Thermal efficiency enhancement for different Cu concentrations with various flow rates and inlet temperature equal to 600 K

The thermal efficiency enhancement margin for different inlet temperatures is given in Figs. 10 and 11. The curves of Fig. 10 seem to be parallel to each other, while the curves of Fig. 11 have variable distances which are more intense in higher concentrations. Both these figures make clear that the thermal efficiency enhancement margin is greater for higher inlet temperatures. This result is based on the higher thermal losses for higher inlet temperatures and to the greater improvement margin. So, the use of nanofluids is recommended for cases with higher inlet temperature levels. The obtained thermal efficiency enhancements are generally up to 1% which is low values. These low values are explained by the general high performance of PTC which cannot be increased in a great percentage.

Fig. 10
figure 10

Thermal efficiency enhancement for inlet temperatures with various Cu concentrations and flow rate equal to 150 L min−1

Fig. 11
figure 11

Thermal efficiency enhancement for inlet temperatures with various Cu concentrations and flow rate equal to 150 L min−1

At the end of this subsection, the impact of the solar irradiation level on the results is investigated. Figure 12 depicts this analysis for the case of 150 L min−1 flow rate and 600 K inlet temperature. It is obvious that the thermal enhancement does not present significant variation with the solar potential. A small increase in the efficiency is observed only for cases with high concentrations (5 and 6%). Thus, it can be said that the thermal efficiency enhancement is approximately constant and independent of the solar irradiation level. This result is explained by the generally high thermal performance of PTC for all the possible operating conditions. On the other hand, the thermal efficiency enhancement is found to be dependent on the other examined parameters (inlet temperature, flow rate and nanoparticle concentration) with a high way.

Fig. 12
figure 12

The impact of the solar irradiation level on the thermal efficiency enhancement for flow rate equal to 150 L min−1, inlet temperature equal to 600 K and Cu nanoparticle

Conclusions

The objective of this work is to investigate the utilization of nanofluids in parabolic trough collectors. The module of LS-2 PTC is examined with a developed thermal model in EES. Six different nanoparticles are examined with Syltherm 800 as the base fluid for concentrations up to 6%. The inlet temperature level, the flow rate and the solar irradiation level are the investigated parameters, as well as the nanoparticle concentration. Moreover, a new evaluation index for the nanofluid evaluation in solar collectors is introduced. The most important findings of this work are listed below:

  • The Cu nanoparticle is found to lead to higher thermal efficiency enhancement while the SiO2 to the lowest. The thermal conductivity of the nanoparticles is found to be a determining factor in the respective nanofluid performance.

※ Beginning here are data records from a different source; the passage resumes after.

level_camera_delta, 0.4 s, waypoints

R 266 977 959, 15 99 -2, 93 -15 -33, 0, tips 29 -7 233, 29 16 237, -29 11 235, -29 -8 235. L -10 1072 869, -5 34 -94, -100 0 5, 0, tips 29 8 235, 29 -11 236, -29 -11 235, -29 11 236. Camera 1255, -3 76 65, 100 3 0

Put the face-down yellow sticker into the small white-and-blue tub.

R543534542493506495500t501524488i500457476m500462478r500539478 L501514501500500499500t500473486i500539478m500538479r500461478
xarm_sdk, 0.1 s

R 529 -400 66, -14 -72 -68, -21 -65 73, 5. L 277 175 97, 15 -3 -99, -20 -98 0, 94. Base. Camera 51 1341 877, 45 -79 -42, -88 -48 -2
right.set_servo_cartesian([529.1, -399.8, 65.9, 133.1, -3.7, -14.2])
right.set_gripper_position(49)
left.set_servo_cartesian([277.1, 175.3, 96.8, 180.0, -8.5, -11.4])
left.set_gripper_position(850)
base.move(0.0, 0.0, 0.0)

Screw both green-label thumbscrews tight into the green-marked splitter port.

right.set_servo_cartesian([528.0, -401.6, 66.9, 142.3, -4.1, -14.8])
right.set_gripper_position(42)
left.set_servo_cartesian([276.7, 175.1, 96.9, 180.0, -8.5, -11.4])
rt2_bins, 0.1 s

  • Higher concentration ratio is found to be beneficial for all the examined operating conditions. However, after 4% nanoparticle concentration, the thermal efficiency enhancement does not present high increasing rate.

  • The thermal efficiency margin is found to be higher for low flow rates and higher inlet temperatures. Thus, the use of nanofluids is recommended in the cases with these operating conditions. Practically, the use of nanofluids is recommended in cases with higher thermal losses because of the higher thermal efficiency enhancement margin.

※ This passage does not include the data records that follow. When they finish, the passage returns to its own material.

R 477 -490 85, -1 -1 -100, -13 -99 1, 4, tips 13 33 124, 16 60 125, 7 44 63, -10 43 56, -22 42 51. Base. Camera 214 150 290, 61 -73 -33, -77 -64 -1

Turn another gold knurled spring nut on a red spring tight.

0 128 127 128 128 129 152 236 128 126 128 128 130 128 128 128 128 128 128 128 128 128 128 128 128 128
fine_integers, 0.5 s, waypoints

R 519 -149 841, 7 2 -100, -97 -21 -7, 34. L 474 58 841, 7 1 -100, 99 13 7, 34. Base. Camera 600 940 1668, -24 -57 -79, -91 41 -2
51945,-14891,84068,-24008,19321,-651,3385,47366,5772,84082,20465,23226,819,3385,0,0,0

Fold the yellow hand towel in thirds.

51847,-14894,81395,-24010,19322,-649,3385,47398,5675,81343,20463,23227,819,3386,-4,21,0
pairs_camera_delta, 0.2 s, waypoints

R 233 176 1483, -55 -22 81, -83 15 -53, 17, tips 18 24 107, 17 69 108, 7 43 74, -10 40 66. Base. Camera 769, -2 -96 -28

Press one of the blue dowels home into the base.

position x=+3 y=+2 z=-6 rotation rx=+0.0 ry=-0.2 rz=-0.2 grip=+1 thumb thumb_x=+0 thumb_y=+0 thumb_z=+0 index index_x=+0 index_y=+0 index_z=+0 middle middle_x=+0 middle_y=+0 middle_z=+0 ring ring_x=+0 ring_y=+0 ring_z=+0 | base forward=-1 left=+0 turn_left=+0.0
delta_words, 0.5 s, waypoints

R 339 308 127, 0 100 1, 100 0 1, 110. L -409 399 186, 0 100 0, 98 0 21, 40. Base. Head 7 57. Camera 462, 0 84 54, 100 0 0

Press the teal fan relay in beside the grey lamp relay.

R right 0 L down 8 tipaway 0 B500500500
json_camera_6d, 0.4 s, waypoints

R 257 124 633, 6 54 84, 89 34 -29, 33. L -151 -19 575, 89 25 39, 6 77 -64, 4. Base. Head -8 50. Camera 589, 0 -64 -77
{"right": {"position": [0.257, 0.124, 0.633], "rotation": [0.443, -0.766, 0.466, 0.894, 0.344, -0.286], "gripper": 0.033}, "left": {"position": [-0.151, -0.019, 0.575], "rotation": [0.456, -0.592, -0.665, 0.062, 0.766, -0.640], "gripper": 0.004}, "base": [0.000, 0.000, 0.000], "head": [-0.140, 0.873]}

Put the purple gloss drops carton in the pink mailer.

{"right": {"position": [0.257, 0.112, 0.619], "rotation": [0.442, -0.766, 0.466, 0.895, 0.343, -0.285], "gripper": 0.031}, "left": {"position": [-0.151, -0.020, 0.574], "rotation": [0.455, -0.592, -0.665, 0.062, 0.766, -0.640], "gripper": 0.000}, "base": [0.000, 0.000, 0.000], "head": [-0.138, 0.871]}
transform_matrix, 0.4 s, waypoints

  • It is found that the impact of the solar irradiation level has a negligible impact on the thermal efficiency enhancement.

  • The maximum thermal efficiency enhancement is found to be 2.2% for 6% Cu concentration, flow rate 50 L min−1 and inlet temperature 600 K. On the other hand, the thermal efficiency enhancement margin for high flow rates and low temperature is approximately negligible.

  • The suggested index for the evaluation of the performance enhancement is found to be directly connected with the thermal efficiency enhancement. Thus, its adoption can be made. This index takes into consideration the heat transfer coefficient, the density-specific heat capacity product and the flow rate level.